A Must-Do Discovery for Typescript: Embracing Tiny-Invariant
In software development, the “early exit pattern” involves strategically placing condition checks at the beginning of a function or block of code to promptly exit the execution if certain conditions are not met, enhancing code readability by reducing unnecessary nesting and bringing the main logic into clearer focus.
Enter “tiny-invariant,” a minimalistic yet potent library that enhances clarity and maintainability using the early exit pattern.
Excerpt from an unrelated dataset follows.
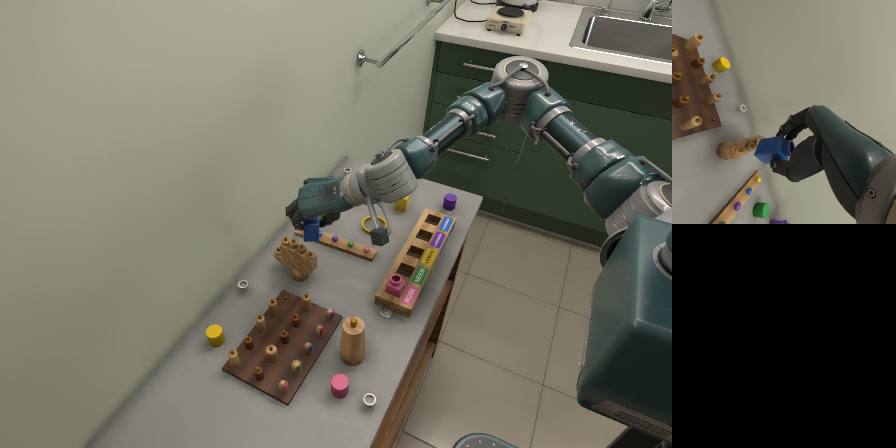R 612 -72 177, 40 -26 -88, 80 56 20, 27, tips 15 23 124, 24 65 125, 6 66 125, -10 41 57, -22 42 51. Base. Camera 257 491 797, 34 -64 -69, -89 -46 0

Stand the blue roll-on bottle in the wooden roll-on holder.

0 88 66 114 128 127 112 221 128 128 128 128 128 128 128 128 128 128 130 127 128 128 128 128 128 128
Consider an API handler retrieving user data based on a provided username. The goal is clear: proceed only if the username is a non-empty string. Users being users, unexpected inputs are inevitable. With “tiny-invariant,” early exit patterns streamline validation.
// utils.ts
import invariant from 'tiny-invariant';
// Pseudo-implementation of invariant function
// Ensures a condition is met; otherwise, throws an error with a provided message
function invariant(condition: boolean, message: string): asserts condition {
if (!condition) {
throw new Error(message);
}
}
// Updated API handler using tiny-invariant
async function getUser(params: { username?: string }) {
const { username } = params;
invariant(!!username, "Username must be present");
const user = await findUserByUsername(username);
invariant(user !== undefined, "User not found");
return Response.ok(JSON.stringify(user));
}
The invariant
function of the tiny-invariant package provides runtime checks that integrate seamlessly with TypeScript's static type checking. It condenses traditional three-line conditional checks into a single, more concise line, significantly improving the overall brevity and clarity of the code.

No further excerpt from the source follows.